想着便雙手擒了那人臉頰,伸出舌頭在他鼻上眼上來回舔,最終落到後處,那人伸出舌尖與他戲弄,絲毫不介意臉上液體糟亂,彼此玩一般較量着,最終四片唇含在一道難舍難分,不知不覺又被深深頂了數下,體內挨了熱流沖擊,山居皺眉将它們緊緊含住,一滴也不舍得流出去,眼角忽然很是酸澀。
憋着紅了眼眶,硬是忍下了不該有的,熱而痛,江湖這般大,偏生你要來到我跟前,媽的這就是天意!我便認了又怎樣?
想着深深吸吮他口中液體,直到彼此肺中再無空氣,幾近窒息的程度方才分開。
毒經退開面孔,粗喘着讓軟下的物事滑出山居體內,手指又一次伸過去,将那滿滿的濁液接在掌心,黏膩而白,腥味滲鼻,山居當着毒經的面握了那掌,探出舌尖将那一切通通舔去,未了舔舔嘴唇握住毒經那根,半句話也不說,光是看他,挑釁萬分。

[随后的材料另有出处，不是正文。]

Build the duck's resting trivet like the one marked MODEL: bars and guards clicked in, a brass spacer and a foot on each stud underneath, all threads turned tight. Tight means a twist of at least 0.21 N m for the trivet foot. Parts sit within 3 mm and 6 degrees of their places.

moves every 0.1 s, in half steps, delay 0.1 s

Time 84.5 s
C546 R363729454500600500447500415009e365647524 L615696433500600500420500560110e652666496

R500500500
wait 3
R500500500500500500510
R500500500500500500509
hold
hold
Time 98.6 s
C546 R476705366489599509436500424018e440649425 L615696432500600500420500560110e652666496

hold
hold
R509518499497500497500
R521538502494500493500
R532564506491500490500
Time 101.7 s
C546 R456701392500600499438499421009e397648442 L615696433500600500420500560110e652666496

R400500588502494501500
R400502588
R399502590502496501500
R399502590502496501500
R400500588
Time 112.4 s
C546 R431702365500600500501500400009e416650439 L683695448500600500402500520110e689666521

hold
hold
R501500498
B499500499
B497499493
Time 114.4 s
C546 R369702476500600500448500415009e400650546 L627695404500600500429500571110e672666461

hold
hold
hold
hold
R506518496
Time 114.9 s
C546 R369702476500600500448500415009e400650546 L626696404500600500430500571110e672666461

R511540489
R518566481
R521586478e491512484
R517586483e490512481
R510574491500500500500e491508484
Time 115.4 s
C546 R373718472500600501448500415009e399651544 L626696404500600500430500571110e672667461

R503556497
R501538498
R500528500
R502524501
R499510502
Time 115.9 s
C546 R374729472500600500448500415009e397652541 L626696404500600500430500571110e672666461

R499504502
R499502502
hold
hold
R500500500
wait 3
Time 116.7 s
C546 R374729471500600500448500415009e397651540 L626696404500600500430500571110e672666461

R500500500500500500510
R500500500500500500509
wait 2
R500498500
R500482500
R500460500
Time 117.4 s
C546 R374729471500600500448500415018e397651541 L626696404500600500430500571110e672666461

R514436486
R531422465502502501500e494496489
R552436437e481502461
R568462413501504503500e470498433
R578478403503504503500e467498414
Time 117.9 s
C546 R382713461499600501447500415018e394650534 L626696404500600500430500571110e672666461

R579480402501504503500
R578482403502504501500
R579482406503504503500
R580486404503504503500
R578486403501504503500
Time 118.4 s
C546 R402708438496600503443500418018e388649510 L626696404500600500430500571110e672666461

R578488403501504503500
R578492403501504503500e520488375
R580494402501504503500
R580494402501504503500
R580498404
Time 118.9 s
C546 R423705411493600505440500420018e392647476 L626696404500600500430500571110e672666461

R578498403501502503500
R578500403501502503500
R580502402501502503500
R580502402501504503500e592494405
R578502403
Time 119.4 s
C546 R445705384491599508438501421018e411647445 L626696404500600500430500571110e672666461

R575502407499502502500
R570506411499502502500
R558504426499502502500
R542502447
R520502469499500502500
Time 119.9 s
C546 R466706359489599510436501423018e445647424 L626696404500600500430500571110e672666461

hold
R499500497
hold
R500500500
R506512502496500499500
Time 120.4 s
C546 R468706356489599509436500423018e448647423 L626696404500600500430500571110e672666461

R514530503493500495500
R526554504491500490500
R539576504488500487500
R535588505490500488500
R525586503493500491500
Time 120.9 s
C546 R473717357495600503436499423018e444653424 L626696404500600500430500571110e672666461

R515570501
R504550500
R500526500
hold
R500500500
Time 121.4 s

毒經覆了他手背,借他的手将那不應期的物件捏着,慢條斯理的撫弄,過了不一會便又硬挺如初,而後将山居帶着躺在地上,一只手撐着身體,一只手握了情物又往山居體內送,這一回便是認認真真的看他,見他眼底沒了當初屈辱,多了好些說不清道不明的東西,彼此都不說話,也不如第一次那樣猛力,只是為了延長這份快樂而勾速動着。
山居忽然雙手伸到胯下,觸到二人相連之處,毒經看着他摸住自己那根少許露出的段落,還有未能一起入巷的雙丸,不禁更加難耐。
“我倒是想連它們一起進去,可惜不成。”毒經己改雙手撐着山居身側,一下一下重重撞擊山居。
山居只是半仰着頭看他,手上動作不停,未了嗤笑一句:“你這根,到死都是我的。”
毒經忽然頓住,随即哈哈笑了,将山居拉着坐在他身上,讓他抱住自已上下晃,舔著他耳蝸說道:“是你的,都是你的。”
哪裏還有你的我的,無論是胸中之物,還是你他,合着該是一體,誰拆的去。